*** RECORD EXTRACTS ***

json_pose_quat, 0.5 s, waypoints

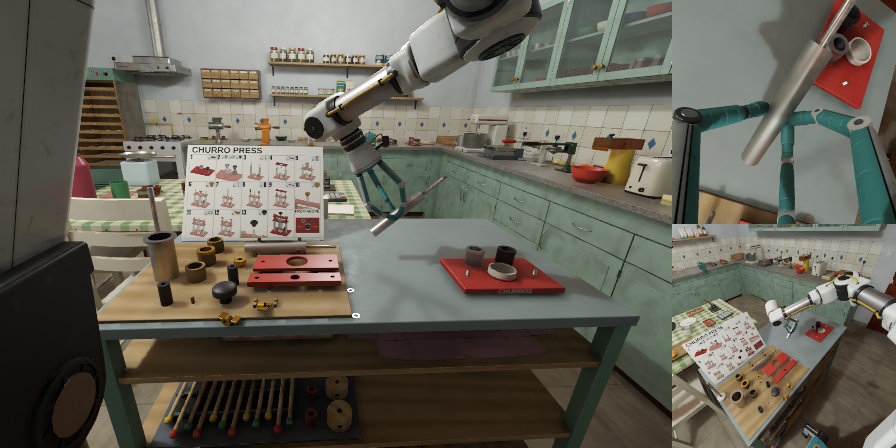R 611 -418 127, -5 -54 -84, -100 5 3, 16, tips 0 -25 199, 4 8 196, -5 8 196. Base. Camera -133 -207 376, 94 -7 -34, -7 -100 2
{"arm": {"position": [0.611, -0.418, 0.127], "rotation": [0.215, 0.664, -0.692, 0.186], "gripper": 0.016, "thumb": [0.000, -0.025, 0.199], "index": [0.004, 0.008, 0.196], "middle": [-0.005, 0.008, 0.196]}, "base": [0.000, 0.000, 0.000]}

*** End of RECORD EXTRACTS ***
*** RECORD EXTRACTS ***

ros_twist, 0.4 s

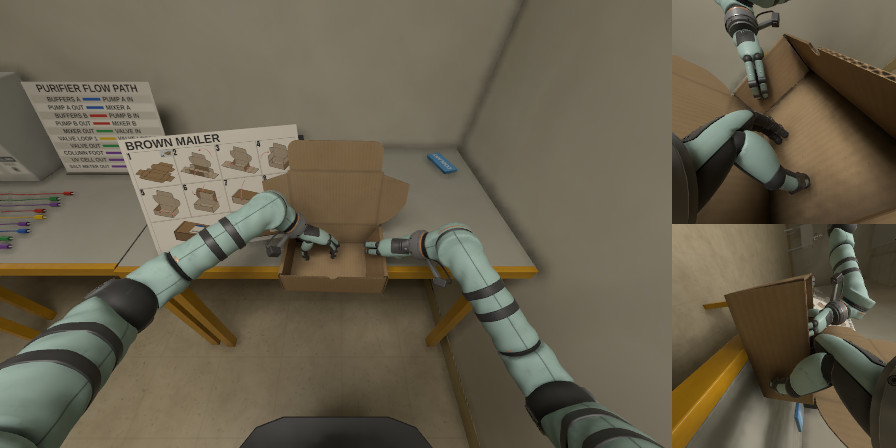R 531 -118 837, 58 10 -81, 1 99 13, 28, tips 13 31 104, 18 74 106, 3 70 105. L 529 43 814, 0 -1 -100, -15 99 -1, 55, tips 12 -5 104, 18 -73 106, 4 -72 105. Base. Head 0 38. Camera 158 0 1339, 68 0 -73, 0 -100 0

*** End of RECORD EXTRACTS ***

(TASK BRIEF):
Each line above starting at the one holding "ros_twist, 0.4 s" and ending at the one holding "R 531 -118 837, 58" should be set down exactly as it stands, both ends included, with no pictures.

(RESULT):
ros_twist, 0.4 s

R 531 -118 837, 58 10 -81, 1 99 13, 28, tips 13 31 104, 18 74 106, 3 70 105. L 529 43 814, 0 -1 -100, -15 99 -1, 55, tips 12 -5 104, 18 -73 106, 4 -72 105. Base. Head 0 38. Camera 158 0 1339, 68 0 -73, 0 -100 0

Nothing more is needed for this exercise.